Andi menjelaskan pertimbangan perlawanan kasasi Djoko Tjandra. Hakim menyatakan pada saat menjelma buronan kasus korupsi sahih tagih Bank Bali, Djoko Tjandra akan kembali ke Jakarta menggunakan pesawat carter.

Djoko Tjandra kemudian menggunakan surat tiang atas nama kuasa hukumnya, yaitu Anita Dewi Kolopaking yang dibuat oleh Dodi Jaya atas perintah bekas Koordinator Biro dan Perlindungan PPNS Mabes Polri Brigadir Jenderal Prasetijo Utomo.

Djoko juga memakai surat bebas Covid-19 yang diterbitkan oleh Pusdokes Polri yang diurus Etty Wachyuni, anggota staf dari Prasetijo. Padahal Djoko Tjandra tak pernah melakukan pemeriksaan khali Covid-19.

Menurut hakim, surat jalan tersebut tidak benar lantaran petunjuk Anita Kolopaking dan Djoko bukan di Jalan Trunojoyo No. 3 Kebayoran Baru, Jaksel, dan pekerjaan saksi Anita Kolopaking dan Djoko bukanlah konsultan Bareskrim.

Majelis juga menyebutkan Prasetijo dan Anita Kolopaking pada 6 Juni 2020 menjemput Djoko Tjandra ke Bandara Supadio, Pontianak, Kalimantan Barat, kemudian terbang ke Bandara Halim Perdana Kusumah dengan pesawat carter karakter pada 8 Juni 2020.

Saat tersebut, Djoko Tjandra hendak mengatur pengajuan upaya hukum pertimbangan kembali (PK) kasus Bank Bali di PN Jakarta Selatan. Djoko Tjandra juga sempat mengurus pembuatan e-KTP. Setelah pengajuan PK beres, Djoko Tjandra kembali ke Pontianak.
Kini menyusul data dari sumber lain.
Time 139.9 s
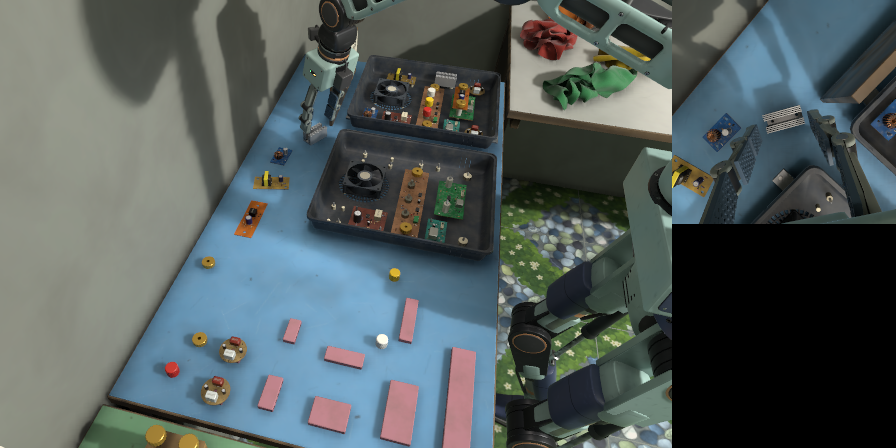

“Pada 16 Juni 2020 tersangka Djoko kembali menghubungi bukti Anita Kolopaking untuk dibuatkan kembali surat-surat seperti sebelumnya dan atas penyampaian tersebut saksi Prasetjo Utomo mengaku, ” kata Andi mengutip putusan kasasi.
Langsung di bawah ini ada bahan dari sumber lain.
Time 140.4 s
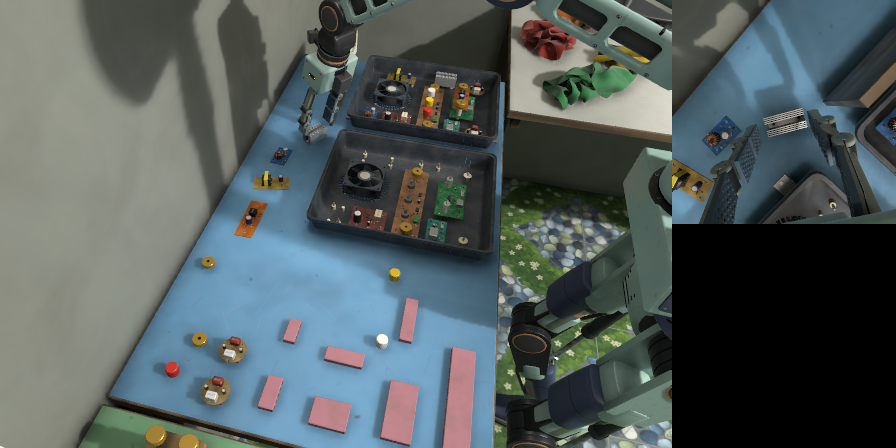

Vonis kasasi ini melaksanakan vonis Djoko Tjandra inkracht alias berkekuatan hukum langgeng. Diketahui, Djoko Tjandra divonis dua tahun enam bulan penjara oleh PN Jakarta Timur.

Djoko dinyatakan terbukti bersalah di kasus pemalsuan surat ulama, surat keterangan pemeriksaan Covid-19, dan surat rekomendasi kesehatan untuk dapat masuk ke Indonesia.

Vonis itu lebih tinggi dibanding tuntutan jaksa yang hanya dua tahun penjara.   Kemudian Djoko mengajukan melaksanakan, namun PT DKI menguatkan vonis PN Jakarta Timur. Masih tak terima, Djoko Tjandra mengajukan kasasi ke MA.